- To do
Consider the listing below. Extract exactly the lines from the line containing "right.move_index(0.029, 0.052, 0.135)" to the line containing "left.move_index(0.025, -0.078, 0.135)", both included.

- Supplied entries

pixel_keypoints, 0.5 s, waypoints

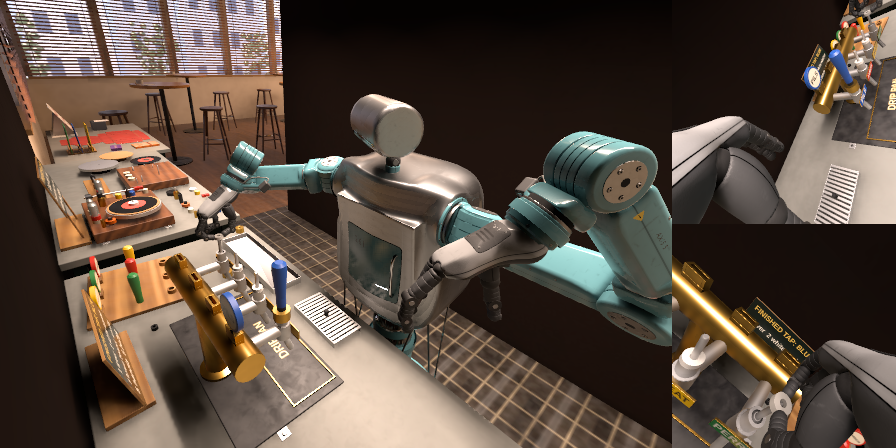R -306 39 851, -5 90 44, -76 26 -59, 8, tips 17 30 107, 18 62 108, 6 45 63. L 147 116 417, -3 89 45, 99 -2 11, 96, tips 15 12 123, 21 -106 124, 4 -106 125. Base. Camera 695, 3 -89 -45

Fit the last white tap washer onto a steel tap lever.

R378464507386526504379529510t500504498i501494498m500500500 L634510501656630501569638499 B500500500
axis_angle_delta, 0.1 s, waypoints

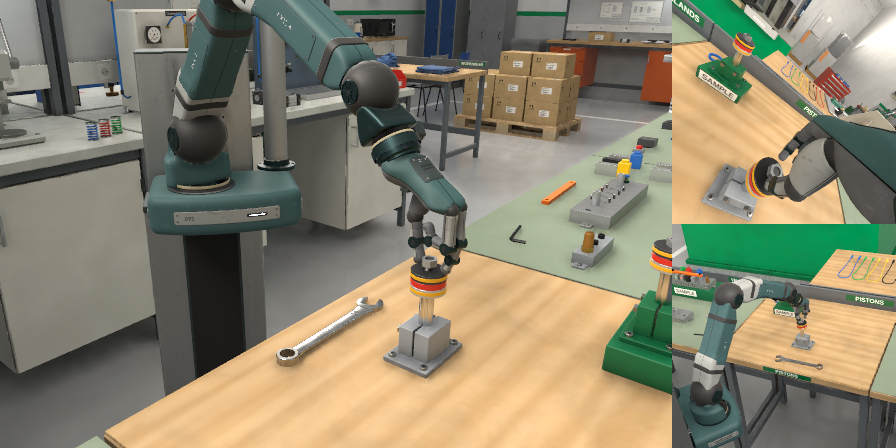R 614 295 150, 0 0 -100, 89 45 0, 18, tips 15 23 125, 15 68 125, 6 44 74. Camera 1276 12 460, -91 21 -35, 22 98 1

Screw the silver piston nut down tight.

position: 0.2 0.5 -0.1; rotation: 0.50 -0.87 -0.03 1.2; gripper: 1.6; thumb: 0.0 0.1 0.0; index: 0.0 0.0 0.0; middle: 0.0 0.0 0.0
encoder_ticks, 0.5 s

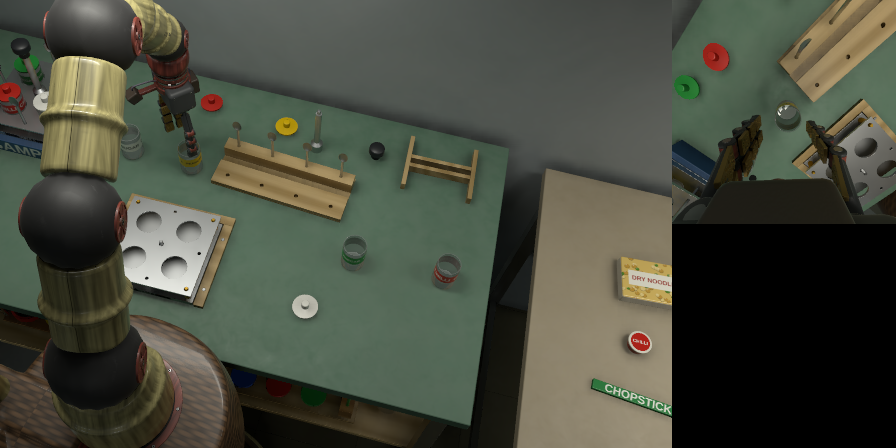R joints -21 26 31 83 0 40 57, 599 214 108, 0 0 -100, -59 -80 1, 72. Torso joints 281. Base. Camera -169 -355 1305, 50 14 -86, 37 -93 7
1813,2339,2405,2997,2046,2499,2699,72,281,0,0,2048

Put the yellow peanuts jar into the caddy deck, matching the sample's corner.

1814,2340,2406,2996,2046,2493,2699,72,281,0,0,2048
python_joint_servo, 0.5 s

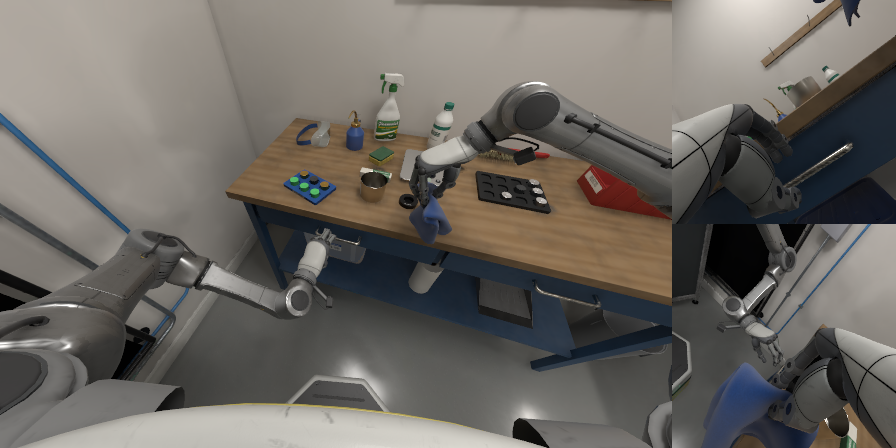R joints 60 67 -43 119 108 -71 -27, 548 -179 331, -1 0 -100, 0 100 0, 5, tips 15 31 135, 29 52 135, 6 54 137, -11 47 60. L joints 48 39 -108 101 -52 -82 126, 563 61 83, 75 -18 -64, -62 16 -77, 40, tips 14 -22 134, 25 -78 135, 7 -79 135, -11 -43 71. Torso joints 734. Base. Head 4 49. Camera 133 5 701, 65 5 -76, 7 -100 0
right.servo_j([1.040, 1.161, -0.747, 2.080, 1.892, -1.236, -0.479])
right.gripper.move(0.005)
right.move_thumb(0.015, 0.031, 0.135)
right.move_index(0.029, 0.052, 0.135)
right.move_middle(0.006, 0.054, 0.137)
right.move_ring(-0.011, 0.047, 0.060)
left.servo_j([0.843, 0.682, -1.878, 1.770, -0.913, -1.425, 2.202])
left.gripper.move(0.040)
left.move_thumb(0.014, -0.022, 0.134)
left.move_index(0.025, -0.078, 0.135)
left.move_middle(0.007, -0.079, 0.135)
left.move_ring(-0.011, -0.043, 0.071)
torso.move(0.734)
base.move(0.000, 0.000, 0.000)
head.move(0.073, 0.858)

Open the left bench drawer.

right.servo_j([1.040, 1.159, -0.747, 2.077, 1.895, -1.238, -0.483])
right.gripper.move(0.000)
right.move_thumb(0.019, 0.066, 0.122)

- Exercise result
right.move_index(0.029, 0.052, 0.135)
right.move_middle(0.006, 0.054, 0.137)
right.move_ring(-0.011, 0.047, 0.060)
left.servo_j([0.843, 0.682, -1.878, 1.770, -0.913, -1.425, 2.202])
left.gripper.move(0.040)
left.move_thumb(0.014, -0.022, 0.134)
left.move_index(0.025, -0.078, 0.135)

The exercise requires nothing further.